Shopping Tips

Originally posted on November 23, 2014

Navigating grocery stores shouldn't be a terrifying ordeal, but for those of us with food allergies or intolerances, it can be!  Especially with all of the confusing dietary recommendations bombarding us every day!

Here are a few tips to get you through the store, with minimal damage to your psyche and your wallet.

Any healthy "diet" is going to be heavy on the Real Foods, and not so much the manufactured industrialized food like products.  So, stick to the outside aisles only when looking for Food.  (no, potato chips and "smart" popcorn are not food!).

Fruits and Vegetables 

Start in the fresh produce section, and when possible, look for organic, especially for the "Dirty Dozen" fruits and vegetables that are most likely to be contaminated with chemical pesticides and fertilizers than can be harmful to your health.

The Dirty Dozen (in order of contamination)

Apples
Celery
Sweet bell peppers
Peaches
Strawberries
Nectarines
Grapes
Spinach
Lettuce
Cucumbers
Blueberries
Potatoes

Then there's The Clean 15 that you don't have to look for organic, they will naturally be less likely to have chemicals used on them, or will have rinds/skins that you do not eat.
 
Onions
Sweet Corn
Pineapples
Avocado
Cabbage
Sweet peas
Asparagus
Mangoes
Eggplant
Kiwi
Cantaloupe
Sweet potatoes
Grapefruit
Watermelon
Mushrooms

If you can't afford organic, that's perfectly ok too!  Even "traditionally" farmed fruits and vegetables will be better for you than manufactured packaged foods.  Do what you can, when you can.  If that means you can only afford 2 organic apples, and everything else in your cart is not organic, perfect!  Feel good about your decisions and keep shopping.
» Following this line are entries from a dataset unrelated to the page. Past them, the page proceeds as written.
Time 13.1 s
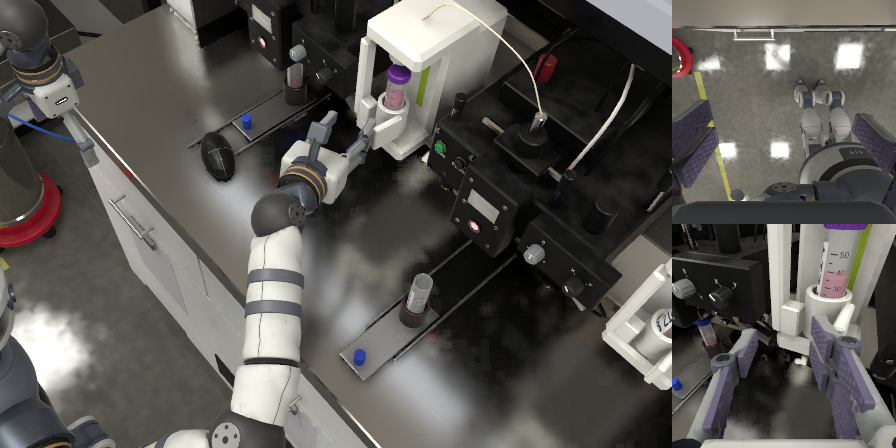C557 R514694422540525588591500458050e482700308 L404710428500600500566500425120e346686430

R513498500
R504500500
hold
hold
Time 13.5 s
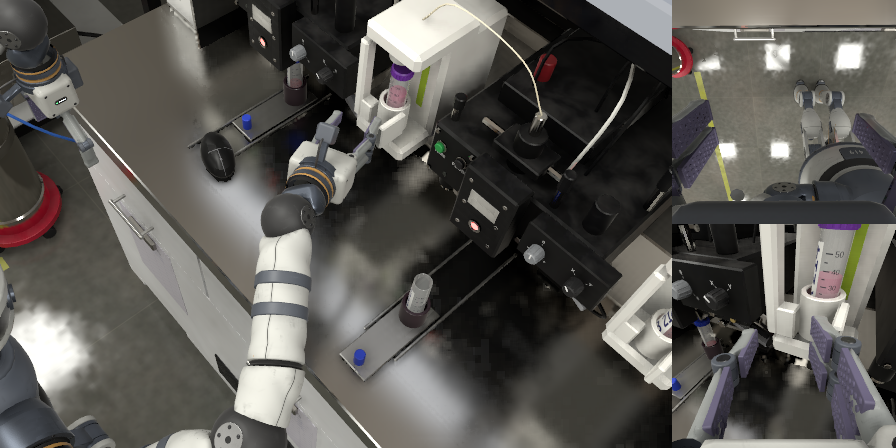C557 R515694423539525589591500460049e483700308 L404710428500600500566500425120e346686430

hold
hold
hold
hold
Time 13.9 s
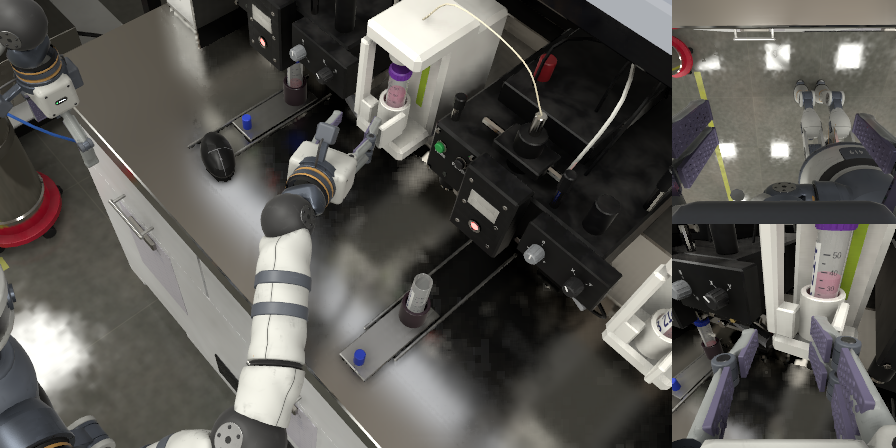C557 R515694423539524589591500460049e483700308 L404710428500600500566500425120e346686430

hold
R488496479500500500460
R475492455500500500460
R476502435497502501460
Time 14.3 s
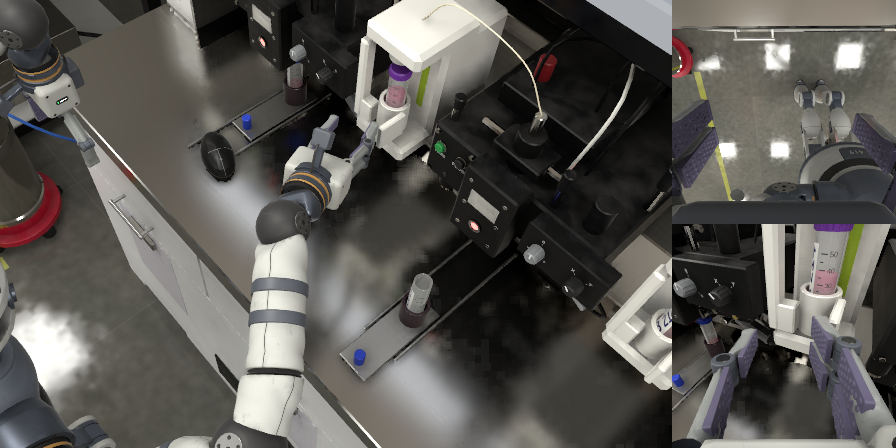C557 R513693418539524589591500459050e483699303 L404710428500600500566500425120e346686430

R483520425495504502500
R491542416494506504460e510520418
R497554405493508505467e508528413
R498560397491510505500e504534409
Meats, eggs, dairy and fish.

Whenever possible for meat, poultry, and dairy look for "pasture raised" or "grass fed".  This means that the animals were raised humanely and fed a biologically appropriate diet.  Most livestock are not meant to eat grains or soya.  Meat and dairy cows who are fed grain and soya live daily in pain, it causes their stomachs to bloat because they can't properly digest it.  Pigs can, and will, eat just about anything.  They also should be pasture raised and allowed to forage as much as possible.  "Grain fed" is not the best option, but again, grain fed meat is better for you than manufactured, packaged, or fast food any day!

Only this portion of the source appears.